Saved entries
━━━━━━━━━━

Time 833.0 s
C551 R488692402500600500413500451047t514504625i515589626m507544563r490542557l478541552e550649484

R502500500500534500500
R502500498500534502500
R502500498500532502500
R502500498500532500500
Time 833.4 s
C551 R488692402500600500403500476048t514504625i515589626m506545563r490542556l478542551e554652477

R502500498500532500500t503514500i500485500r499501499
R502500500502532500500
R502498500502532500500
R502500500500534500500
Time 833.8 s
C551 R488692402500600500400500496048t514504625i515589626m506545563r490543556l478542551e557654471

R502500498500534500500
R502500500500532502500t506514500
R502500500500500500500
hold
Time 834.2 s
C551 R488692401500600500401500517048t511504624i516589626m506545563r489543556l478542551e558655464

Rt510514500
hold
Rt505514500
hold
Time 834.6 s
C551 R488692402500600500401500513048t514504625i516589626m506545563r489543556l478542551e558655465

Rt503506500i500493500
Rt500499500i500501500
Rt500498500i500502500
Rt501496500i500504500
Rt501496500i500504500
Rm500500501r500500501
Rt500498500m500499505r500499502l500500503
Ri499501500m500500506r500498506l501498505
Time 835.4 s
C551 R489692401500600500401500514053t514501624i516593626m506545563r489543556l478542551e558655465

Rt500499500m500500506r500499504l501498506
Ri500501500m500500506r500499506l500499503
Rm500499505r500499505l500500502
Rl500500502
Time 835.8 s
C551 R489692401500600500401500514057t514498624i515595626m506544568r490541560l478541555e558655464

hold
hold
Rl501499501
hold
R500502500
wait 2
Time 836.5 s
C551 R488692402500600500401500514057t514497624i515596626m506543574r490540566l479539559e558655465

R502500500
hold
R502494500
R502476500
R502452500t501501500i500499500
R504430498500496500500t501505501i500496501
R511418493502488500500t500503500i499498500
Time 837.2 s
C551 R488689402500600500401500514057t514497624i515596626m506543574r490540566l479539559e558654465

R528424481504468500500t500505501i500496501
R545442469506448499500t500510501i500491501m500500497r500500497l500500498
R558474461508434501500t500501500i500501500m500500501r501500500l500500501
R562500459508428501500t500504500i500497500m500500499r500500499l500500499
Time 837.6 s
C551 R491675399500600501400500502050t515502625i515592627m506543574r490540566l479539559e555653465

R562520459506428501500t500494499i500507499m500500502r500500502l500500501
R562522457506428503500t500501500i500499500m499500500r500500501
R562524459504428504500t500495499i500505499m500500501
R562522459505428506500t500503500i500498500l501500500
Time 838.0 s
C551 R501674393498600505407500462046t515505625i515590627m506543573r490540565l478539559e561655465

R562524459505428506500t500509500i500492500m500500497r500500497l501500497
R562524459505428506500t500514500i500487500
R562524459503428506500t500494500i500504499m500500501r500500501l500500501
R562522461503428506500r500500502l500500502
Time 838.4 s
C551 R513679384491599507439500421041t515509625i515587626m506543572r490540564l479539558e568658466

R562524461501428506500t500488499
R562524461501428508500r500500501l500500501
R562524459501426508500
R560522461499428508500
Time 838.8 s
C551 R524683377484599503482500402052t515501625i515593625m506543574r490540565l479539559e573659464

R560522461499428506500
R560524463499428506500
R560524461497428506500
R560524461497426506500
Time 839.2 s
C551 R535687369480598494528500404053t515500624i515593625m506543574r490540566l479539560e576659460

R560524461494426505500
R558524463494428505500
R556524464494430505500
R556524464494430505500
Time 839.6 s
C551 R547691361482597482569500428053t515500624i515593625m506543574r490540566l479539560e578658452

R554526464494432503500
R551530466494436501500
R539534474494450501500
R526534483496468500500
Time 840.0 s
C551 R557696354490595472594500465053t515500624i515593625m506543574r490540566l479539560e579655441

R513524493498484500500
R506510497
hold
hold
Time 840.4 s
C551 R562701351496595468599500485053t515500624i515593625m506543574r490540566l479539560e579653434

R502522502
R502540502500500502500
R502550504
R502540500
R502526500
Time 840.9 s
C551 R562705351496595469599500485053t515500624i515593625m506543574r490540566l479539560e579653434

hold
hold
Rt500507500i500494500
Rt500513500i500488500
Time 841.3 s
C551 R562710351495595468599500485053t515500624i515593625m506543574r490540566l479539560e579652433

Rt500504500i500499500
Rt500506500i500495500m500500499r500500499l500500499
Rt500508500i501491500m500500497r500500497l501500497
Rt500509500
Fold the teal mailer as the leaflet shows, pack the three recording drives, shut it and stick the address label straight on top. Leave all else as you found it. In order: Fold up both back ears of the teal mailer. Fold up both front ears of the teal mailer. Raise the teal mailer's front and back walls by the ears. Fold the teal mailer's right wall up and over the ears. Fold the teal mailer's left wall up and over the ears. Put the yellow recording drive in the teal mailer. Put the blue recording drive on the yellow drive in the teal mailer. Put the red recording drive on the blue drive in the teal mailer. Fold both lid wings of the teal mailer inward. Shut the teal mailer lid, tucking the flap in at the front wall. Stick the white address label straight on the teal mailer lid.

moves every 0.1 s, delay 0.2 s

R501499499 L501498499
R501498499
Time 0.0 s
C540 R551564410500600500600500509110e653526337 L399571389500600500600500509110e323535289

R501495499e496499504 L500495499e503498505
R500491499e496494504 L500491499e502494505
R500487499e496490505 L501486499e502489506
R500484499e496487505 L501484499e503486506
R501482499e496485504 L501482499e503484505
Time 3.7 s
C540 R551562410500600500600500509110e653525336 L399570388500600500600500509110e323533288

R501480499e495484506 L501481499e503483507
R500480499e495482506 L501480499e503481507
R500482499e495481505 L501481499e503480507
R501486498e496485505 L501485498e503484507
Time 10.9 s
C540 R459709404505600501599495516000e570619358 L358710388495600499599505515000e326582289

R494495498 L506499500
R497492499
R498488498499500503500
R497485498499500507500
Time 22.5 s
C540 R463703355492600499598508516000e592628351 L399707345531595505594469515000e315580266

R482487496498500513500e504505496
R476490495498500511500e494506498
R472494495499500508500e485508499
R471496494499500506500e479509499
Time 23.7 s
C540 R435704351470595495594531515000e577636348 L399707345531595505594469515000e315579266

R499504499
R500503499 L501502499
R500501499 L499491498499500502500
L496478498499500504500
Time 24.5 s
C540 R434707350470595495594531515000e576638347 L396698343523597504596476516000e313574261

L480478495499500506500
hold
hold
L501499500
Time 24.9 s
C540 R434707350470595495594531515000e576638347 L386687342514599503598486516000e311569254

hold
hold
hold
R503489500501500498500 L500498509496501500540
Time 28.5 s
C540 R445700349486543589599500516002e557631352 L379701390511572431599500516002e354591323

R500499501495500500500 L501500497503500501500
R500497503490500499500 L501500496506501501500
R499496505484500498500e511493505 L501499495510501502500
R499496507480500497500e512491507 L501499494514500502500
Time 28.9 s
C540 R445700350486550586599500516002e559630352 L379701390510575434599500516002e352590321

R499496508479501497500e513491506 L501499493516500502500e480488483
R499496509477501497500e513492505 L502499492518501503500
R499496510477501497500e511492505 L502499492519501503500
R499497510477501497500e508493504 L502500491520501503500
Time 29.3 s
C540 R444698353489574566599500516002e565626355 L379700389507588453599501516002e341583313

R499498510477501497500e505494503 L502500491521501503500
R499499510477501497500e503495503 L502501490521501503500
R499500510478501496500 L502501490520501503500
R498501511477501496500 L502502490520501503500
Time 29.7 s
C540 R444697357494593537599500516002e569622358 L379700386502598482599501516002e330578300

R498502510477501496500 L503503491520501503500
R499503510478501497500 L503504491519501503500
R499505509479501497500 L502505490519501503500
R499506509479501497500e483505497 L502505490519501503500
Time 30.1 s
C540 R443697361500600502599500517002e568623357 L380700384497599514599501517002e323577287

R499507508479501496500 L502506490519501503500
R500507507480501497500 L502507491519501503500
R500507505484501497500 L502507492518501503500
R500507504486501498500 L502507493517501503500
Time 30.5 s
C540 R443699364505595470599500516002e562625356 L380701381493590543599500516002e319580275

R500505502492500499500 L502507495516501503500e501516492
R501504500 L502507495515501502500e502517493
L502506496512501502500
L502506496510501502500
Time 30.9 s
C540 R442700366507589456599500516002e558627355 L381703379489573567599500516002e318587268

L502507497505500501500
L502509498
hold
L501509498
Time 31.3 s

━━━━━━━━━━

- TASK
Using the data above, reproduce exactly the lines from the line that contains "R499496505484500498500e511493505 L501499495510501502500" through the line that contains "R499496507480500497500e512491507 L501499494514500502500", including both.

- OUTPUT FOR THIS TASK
R499496505484500498500e511493505 L501499495510501502500
R499496507480500497500e512491507 L501499494514500502500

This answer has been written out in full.